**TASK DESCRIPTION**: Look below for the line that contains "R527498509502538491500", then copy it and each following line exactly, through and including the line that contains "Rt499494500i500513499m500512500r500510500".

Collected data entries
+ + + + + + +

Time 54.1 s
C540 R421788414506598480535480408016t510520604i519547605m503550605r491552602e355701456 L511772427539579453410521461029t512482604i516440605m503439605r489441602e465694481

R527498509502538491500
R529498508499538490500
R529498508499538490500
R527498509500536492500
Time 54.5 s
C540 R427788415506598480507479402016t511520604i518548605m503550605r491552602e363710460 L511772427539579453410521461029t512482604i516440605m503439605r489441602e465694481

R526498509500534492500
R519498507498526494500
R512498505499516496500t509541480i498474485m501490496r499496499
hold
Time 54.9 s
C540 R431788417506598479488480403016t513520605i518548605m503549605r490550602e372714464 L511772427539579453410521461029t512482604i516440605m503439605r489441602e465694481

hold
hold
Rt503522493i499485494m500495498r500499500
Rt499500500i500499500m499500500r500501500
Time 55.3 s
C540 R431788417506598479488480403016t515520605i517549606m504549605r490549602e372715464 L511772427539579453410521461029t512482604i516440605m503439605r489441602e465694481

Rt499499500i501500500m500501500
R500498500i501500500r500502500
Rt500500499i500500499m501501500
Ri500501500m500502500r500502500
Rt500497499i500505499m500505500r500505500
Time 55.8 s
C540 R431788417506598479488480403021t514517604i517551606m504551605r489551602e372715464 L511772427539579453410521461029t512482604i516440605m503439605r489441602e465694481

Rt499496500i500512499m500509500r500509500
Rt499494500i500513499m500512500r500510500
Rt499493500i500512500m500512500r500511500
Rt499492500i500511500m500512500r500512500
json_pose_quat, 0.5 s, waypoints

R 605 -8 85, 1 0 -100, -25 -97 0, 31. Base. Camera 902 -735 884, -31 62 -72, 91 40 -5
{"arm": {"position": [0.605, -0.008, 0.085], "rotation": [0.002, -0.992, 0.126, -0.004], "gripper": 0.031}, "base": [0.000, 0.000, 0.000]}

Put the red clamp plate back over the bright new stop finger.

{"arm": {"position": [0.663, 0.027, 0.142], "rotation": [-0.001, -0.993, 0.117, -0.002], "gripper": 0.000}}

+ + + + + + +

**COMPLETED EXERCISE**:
R527498509502538491500
R529498508499538490500
R529498508499538490500
R527498509500536492500
Time 54.5 s
C540 R427788415506598480507479402016t511520604i518548605m503550605r491552602e363710460 L511772427539579453410521461029t512482604i516440605m503439605r489441602e465694481

R526498509500534492500
R519498507498526494500
R512498505499516496500t509541480i498474485m501490496r499496499
hold
Time 54.9 s
C540 R431788417506598479488480403016t513520605i518548605m503549605r490550602e372714464 L511772427539579453410521461029t512482604i516440605m503439605r489441602e465694481

hold
hold
Rt503522493i499485494m500495498r500499500
Rt499500500i500499500m499500500r500501500
Time 55.3 s
C540 R431788417506598479488480403016t515520605i517549606m504549605r490549602e372715464 L511772427539579453410521461029t512482604i516440605m503439605r489441602e465694481

Rt499499500i501500500m500501500
R500498500i501500500r500502500
Rt500500499i500500499m501501500
Ri500501500m500502500r500502500
Rt500497499i500505499m500505500r500505500
Time 55.8 s
C540 R431788417506598479488480403021t514517604i517551606m504551605r489551602e372715464 L511772427539579453410521461029t512482604i516440605m503439605r489441602e465694481

Rt499496500i500512499m500509500r500509500
Rt499494500i500513499m500512500r500510500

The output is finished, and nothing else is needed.